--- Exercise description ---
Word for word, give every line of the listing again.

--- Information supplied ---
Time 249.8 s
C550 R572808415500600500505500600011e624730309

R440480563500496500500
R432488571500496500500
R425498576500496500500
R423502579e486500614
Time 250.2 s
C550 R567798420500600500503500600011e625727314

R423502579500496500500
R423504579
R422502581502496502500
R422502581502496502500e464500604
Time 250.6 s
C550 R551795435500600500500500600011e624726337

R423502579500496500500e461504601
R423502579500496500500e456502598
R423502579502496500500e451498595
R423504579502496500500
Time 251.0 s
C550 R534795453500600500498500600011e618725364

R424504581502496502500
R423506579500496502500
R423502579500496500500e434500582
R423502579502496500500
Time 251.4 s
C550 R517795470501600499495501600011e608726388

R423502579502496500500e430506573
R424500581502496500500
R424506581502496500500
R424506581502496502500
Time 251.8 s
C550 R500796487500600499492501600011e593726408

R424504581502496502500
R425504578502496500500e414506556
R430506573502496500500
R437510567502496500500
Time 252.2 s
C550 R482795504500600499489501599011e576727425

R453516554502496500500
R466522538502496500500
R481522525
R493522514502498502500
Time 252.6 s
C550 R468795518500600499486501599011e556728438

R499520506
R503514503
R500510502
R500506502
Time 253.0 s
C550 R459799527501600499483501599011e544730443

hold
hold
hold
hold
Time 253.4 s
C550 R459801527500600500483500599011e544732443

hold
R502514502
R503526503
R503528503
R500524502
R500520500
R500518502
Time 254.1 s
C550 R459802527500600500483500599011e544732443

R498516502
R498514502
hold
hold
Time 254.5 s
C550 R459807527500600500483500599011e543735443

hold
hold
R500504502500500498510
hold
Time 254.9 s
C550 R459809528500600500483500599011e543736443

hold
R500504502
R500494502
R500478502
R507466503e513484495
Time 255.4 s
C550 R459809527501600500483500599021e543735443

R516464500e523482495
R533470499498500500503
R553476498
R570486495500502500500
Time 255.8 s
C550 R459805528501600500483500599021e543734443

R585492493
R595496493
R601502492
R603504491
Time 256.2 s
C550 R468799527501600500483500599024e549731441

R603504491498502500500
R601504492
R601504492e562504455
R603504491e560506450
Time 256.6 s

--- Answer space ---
Time 249.8 s
C550 R572808415500600500505500600011e624730309

R440480563500496500500
R432488571500496500500
R425498576500496500500
R423502579e486500614
Time 250.2 s
C550 R567798420500600500503500600011e625727314

R423502579500496500500
R423504579
R422502581502496502500
R422502581502496502500e464500604
Time 250.6 s
C550 R551795435500600500500500600011e624726337

R423502579500496500500e461504601
R423502579500496500500e456502598
R423502579502496500500e451498595
R423504579502496500500
Time 251.0 s
C550 R534795453500600500498500600011e618725364

R424504581502496502500
R423506579500496502500
R423502579500496500500e434500582
R423502579502496500500
Time 251.4 s
C550 R517795470501600499495501600011e608726388

R423502579502496500500e430506573
R424500581502496500500
R424506581502496500500
R424506581502496502500
Time 251.8 s
C550 R500796487500600499492501600011e593726408

R424504581502496502500
R425504578502496500500e414506556
R430506573502496500500
R437510567502496500500
Time 252.2 s
C550 R482795504500600499489501599011e576727425

R453516554502496500500
R466522538502496500500
R481522525
R493522514502498502500
Time 252.6 s
C550 R468795518500600499486501599011e556728438

R499520506
R503514503
R500510502
R500506502
Time 253.0 s
C550 R459799527501600499483501599011e544730443

hold
hold
hold
hold
Time 253.4 s
C550 R459801527500600500483500599011e544732443

hold
R502514502
R503526503
R503528503
R500524502
R500520500
R500518502
Time 254.1 s
C550 R459802527500600500483500599011e544732443

R498516502
R498514502
hold
hold
Time 254.5 s
C550 R459807527500600500483500599011e543735443

hold
hold
R500504502500500498510
hold
Time 254.9 s
C550 R459809528500600500483500599011e543736443

hold
R500504502
R500494502
R500478502
R507466503e513484495
Time 255.4 s
C550 R459809527501600500483500599021e543735443

R516464500e523482495
R533470499498500500503
R553476498
R570486495500502500500
Time 255.8 s
C550 R459805528501600500483500599021e543734443

R585492493
R595496493
R601502492
R603504491
Time 256.2 s
C550 R468799527501600500483500599024e549731441

R603504491498502500500
R601504492
R601504492e562504455
R603504491e560506450
Time 256.6 s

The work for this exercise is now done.